There's no particular reason for Tuesdays.
We could do the next one on a Monday.
Anybody objects?
Julien
> On Jul 21, 2015, at 17:37, Jacques Nadeau <ja...@apache.org> wrote:
>
> Any chance we can have these on either a different day or time?

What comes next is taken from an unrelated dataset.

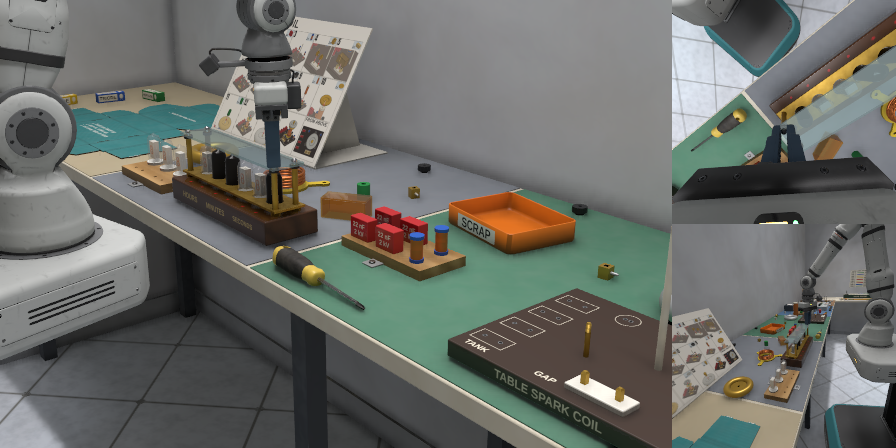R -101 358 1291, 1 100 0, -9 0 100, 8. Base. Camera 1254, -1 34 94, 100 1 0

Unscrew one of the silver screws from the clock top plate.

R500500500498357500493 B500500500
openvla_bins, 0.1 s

The Drill
> hangout is every Tuesday at 10am so I always have to pick one or the other.
>
> On Tue, Jul 21, 2015 at 10:56 AM, Nezih Yigitbasi <
> nyigitbasi@netflix.com.invalid> wrote:
>
>> An update to "actions", I will create a PR for the vectorized read instead
>> of Zhenxiao.
>>
>> Thanks,
>> Nezih
>>
>> On Tue, Jul 21, 2015 at 10:51 AM, Julien Le Dem <julien@twitter.com.invalid
>> wrote:
>>
>>> Agenda
>>> - Julien (Twitter):
>>> - interested in ByteBuffer status
>>> - Ryan (by email): interested in ByteBuffer status. did some work on
>> bloom
>>> filters.
>>> PARQUET-251 and PARQUET-246 make sure 2.0 encodings and other new
>> features
>>> are solid.
>>> - Daniel, Nezih, Zhengxiao (Netflix):
>>> - update on Vectorized read path for Presto (Dong Chen for Hive)
>>> - Parquet-99: OOM on write
>>> - Ippokratis: Impala team.
>>> - Jason Altekruse: (Drill/MapR)
>>> - update on Java direct memory representation (hadoop 2.0 ByteBuffer)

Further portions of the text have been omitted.